La chambre de l’instruction de la cour d’appel de Bordeaux a tranché. Elle a décidé, ce jeudi 2 mars 2023, de rouvrir le dossier de l’affaire de l’accident de car de Puisseguin, drame de la route dans lequel 43 personnes étaient décédées en 2015.
« C’est une nouvelle instruction qui commence, on va enfin se poser des questions sur les bus et sur leur sécurité », s’est félicité Me Marie Mescam, avocate des parties civiles. « C’est un soulagement d’être enfin entendus », a réagi, les larmes aux yeux, Hélène Vigier, membre du Collectif des victimes de Puisseguin.
Un drame effroyable en 2015 et un non-lieu en octobre 2021
Le 23 octobre 2015 à la sortie de Puisseguin (Gironde), un autocar transportant des retraités en excursion était entré en collision avec un semi-remorque roulant en sens inverse. 41 passagers du bus étaient morts, brûlés vifs ou asphyxiés.

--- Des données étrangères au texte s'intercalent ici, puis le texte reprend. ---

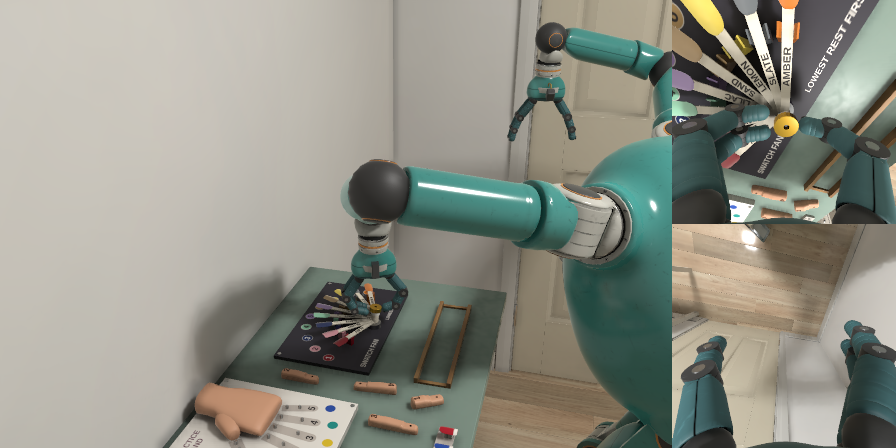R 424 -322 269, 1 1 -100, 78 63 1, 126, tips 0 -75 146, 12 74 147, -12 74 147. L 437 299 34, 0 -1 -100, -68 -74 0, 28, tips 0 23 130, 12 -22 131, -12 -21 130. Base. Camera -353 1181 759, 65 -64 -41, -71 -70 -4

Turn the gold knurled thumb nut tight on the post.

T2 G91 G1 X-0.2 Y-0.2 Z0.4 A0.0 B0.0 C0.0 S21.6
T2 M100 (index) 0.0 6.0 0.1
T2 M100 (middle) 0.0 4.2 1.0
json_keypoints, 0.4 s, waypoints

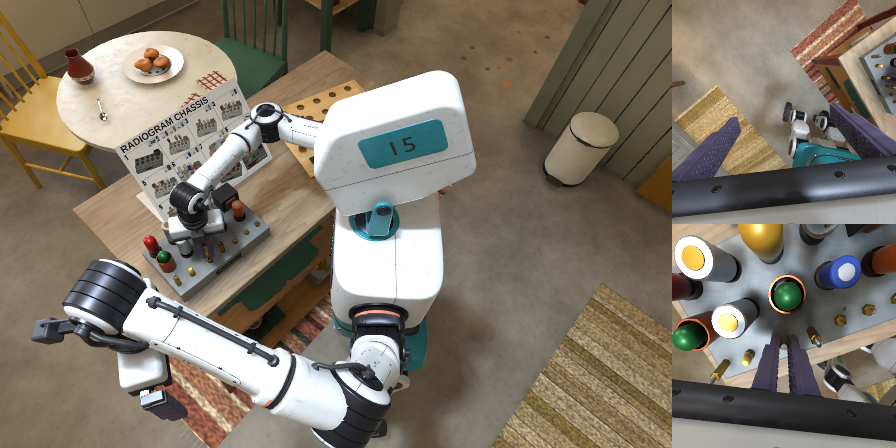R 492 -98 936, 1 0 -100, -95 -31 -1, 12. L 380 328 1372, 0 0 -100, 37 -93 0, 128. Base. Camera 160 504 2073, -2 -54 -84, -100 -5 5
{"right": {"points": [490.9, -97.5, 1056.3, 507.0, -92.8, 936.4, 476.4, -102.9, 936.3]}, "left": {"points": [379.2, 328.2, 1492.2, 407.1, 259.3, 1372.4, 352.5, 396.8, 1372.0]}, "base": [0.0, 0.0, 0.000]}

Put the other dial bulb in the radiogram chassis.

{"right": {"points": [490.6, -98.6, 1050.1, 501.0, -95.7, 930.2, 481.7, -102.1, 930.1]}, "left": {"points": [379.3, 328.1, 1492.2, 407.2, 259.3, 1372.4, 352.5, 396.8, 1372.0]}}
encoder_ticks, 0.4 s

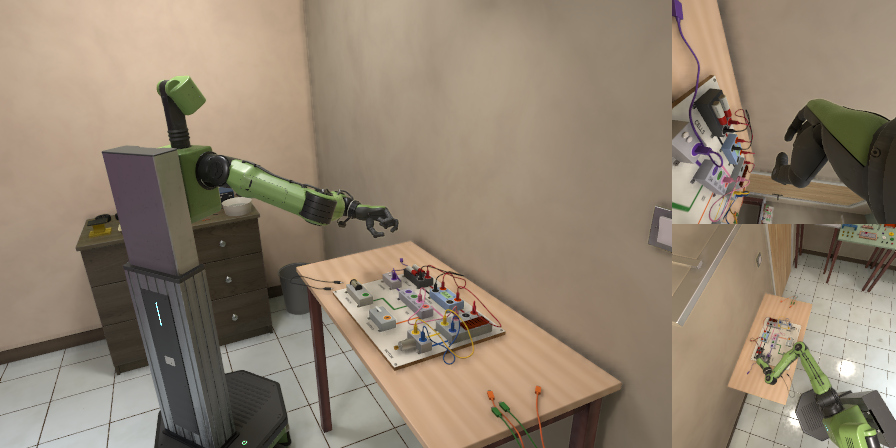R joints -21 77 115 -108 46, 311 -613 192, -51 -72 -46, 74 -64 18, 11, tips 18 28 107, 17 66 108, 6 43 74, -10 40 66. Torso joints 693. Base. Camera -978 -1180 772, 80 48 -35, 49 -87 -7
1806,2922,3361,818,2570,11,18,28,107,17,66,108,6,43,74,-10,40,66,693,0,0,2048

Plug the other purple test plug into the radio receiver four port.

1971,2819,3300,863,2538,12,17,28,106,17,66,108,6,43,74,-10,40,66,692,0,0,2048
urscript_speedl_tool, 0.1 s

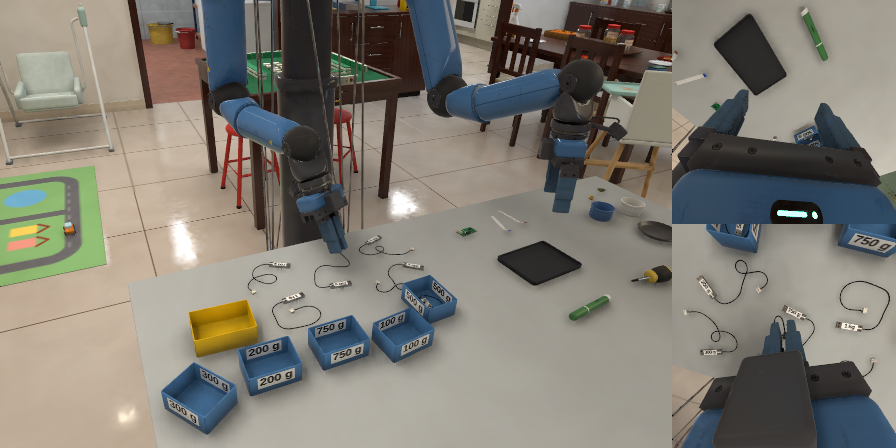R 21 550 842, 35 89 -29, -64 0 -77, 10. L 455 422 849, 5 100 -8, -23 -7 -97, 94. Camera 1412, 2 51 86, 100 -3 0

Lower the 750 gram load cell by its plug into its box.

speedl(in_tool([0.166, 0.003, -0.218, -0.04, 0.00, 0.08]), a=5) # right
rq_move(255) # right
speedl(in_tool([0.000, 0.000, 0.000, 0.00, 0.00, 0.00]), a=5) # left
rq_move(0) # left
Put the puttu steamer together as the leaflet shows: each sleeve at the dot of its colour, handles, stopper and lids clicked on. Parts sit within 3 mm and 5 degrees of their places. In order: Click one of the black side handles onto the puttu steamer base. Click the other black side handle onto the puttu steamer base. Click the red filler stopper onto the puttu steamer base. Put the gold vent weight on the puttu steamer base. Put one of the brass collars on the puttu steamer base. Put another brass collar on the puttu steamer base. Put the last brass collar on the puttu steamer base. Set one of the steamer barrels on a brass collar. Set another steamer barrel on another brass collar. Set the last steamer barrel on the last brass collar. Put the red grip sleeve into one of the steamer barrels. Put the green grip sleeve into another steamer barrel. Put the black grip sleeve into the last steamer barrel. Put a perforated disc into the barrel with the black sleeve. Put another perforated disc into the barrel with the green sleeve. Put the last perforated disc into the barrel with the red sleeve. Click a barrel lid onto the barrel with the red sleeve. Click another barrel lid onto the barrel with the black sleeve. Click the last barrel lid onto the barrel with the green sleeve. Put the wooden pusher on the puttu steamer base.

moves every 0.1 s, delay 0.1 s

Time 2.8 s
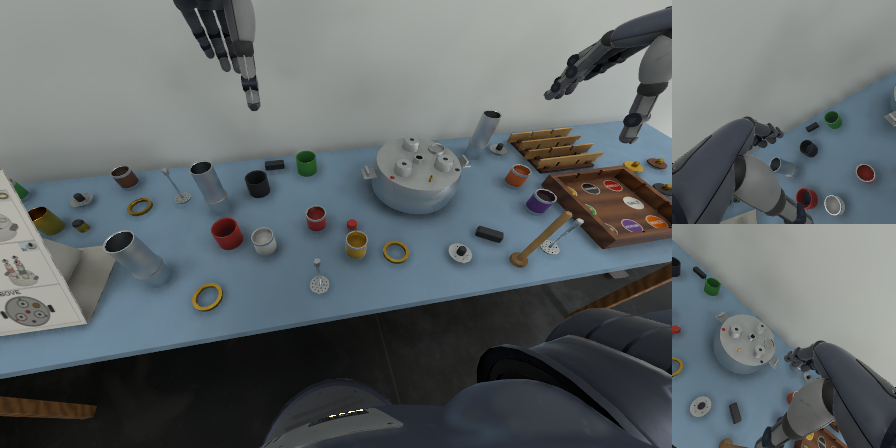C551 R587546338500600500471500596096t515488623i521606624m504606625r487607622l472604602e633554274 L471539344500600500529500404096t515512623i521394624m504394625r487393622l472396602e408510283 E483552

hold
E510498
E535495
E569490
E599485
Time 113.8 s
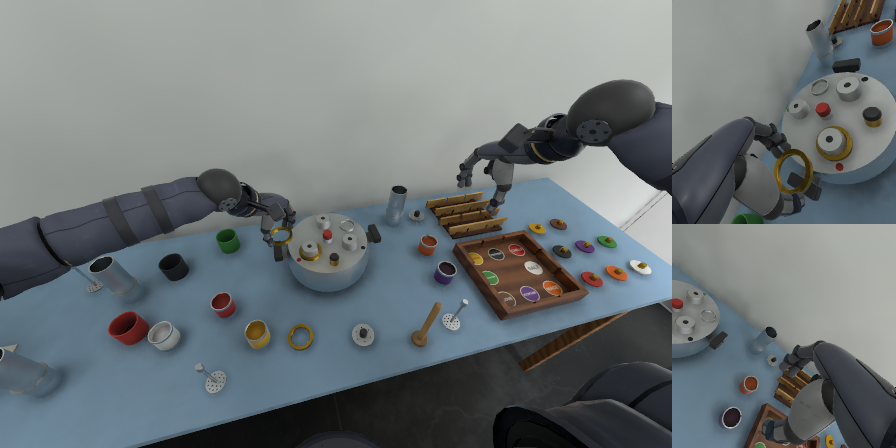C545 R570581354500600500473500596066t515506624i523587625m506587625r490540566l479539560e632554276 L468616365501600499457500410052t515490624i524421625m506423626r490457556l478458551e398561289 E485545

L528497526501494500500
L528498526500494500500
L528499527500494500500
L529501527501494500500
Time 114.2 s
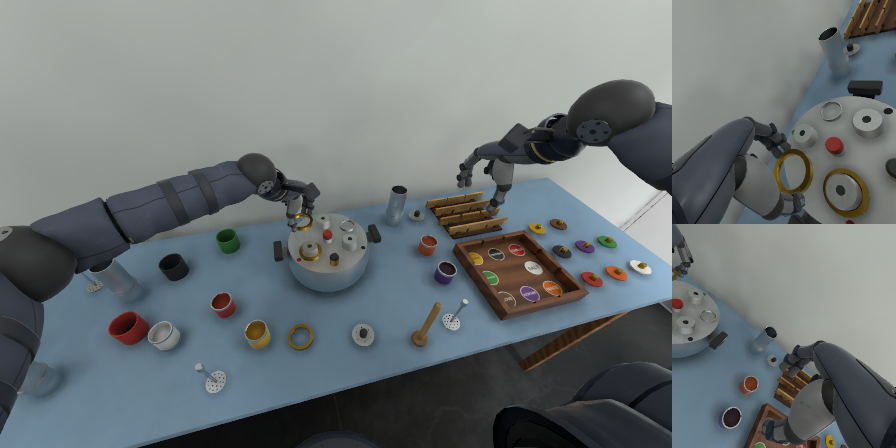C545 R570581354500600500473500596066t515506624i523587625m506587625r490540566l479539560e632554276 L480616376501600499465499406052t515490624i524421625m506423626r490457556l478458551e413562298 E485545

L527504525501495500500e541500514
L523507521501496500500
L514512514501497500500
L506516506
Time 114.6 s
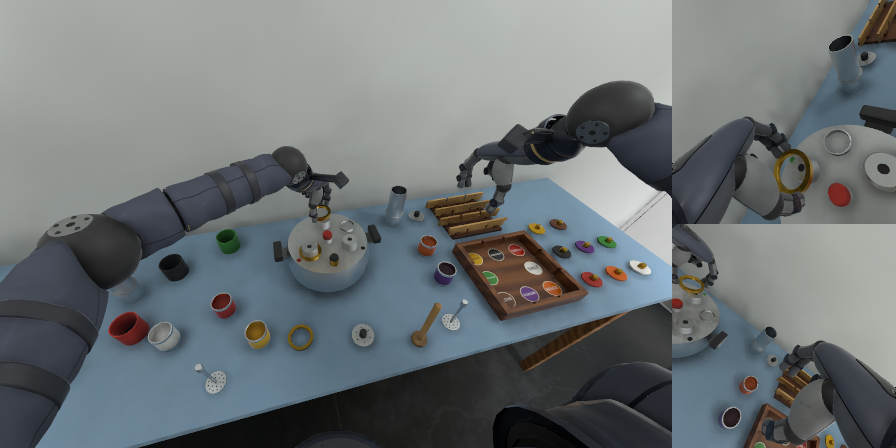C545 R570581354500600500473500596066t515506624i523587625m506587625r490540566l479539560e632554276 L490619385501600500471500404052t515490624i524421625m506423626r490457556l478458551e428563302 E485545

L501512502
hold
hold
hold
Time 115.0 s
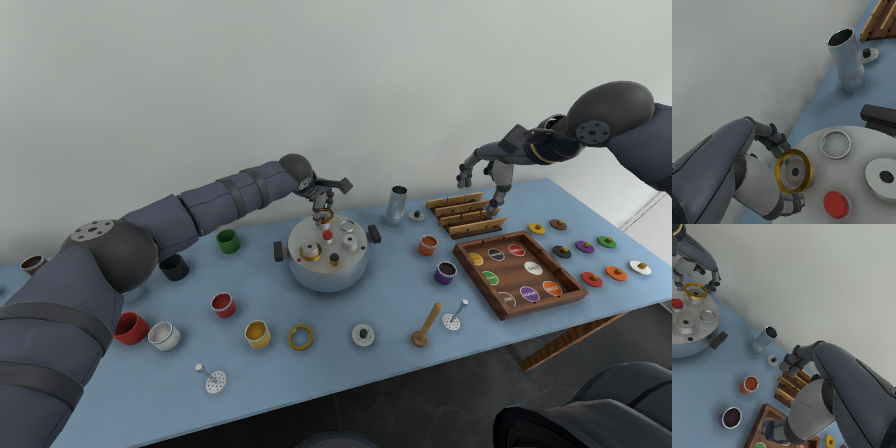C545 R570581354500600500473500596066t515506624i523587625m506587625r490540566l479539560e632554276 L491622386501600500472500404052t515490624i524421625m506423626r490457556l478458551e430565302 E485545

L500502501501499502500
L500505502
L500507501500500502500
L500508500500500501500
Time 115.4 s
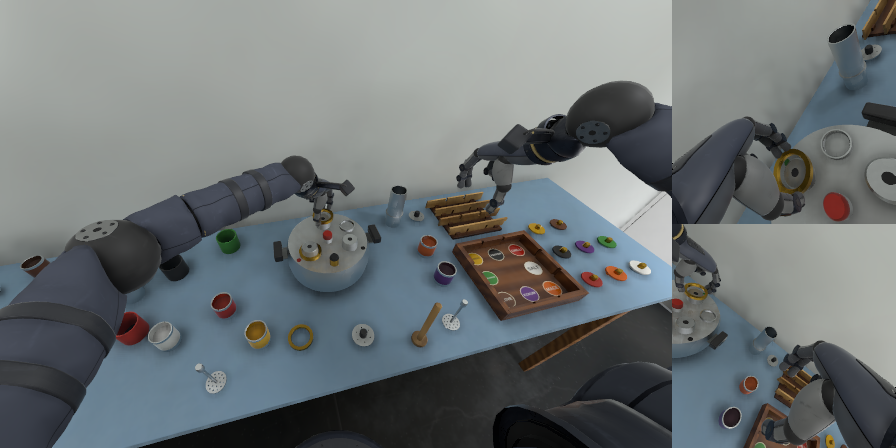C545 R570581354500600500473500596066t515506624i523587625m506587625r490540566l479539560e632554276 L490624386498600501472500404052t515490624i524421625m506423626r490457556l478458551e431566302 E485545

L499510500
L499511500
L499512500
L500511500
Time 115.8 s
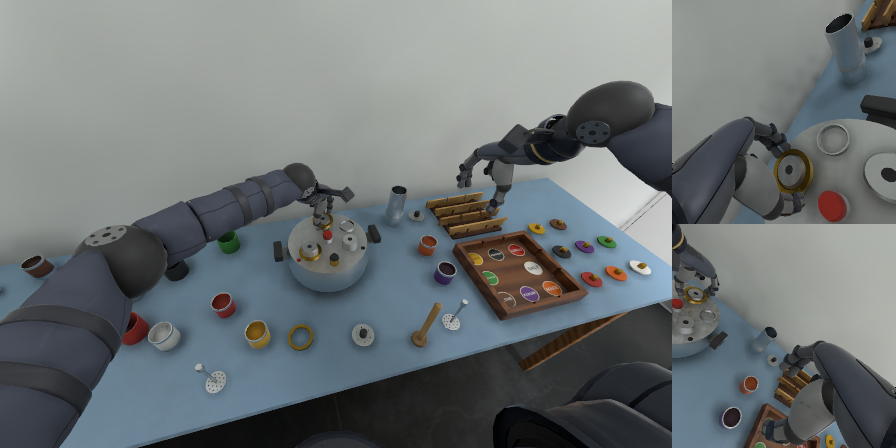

Le chauffeur du camion et son fils de 3 ans avaient également péri dans l’accident.
Le juge d’instruction de Libourne avait rendu une ordonnance de non-lieu en octobre 2021, clôturant l’enquête sans qu’aucune mise en examen ne soit prononcée. Pour le magistrat, seule la vitesse excessive du conducteur du semi-remorque était en cause dans l’accident.
Plusieurs mises en examen
En novembre dernier, le parquet avait requis devant l’instance judiciaire une réouverture de l’instruction sur l’accident le plus meurtrier en France depuis 1982, demandant également la mise en examen de trois sociétés : le concessionnaire du camion, la société de poids lourds et celle ayant réalisé le contrôle technique.
Selon les avocats des parties civiles, la cour d’appel a mis en examen une personne physique et trois sociétés : le concessionnaire du camion qui a percuté l’autocar, la société locatrice de ce véhicule et celle qui l’utilisait le jour de l’accident. Le représentant en France d’Evobus (constructeur du car Mercedes) a par ailleurs été placé sous le statut de témoin assisté.
Un espoir pour les proches des victimes d’obtenir justice, plus de 7 ans après les faits. Le collectif des victimes de Puisseguin pointe notamment depuis plusieurs années la vitesse de propagation des flammes lors de l’accident, dénonçant les matériaux et l’état du véhicule.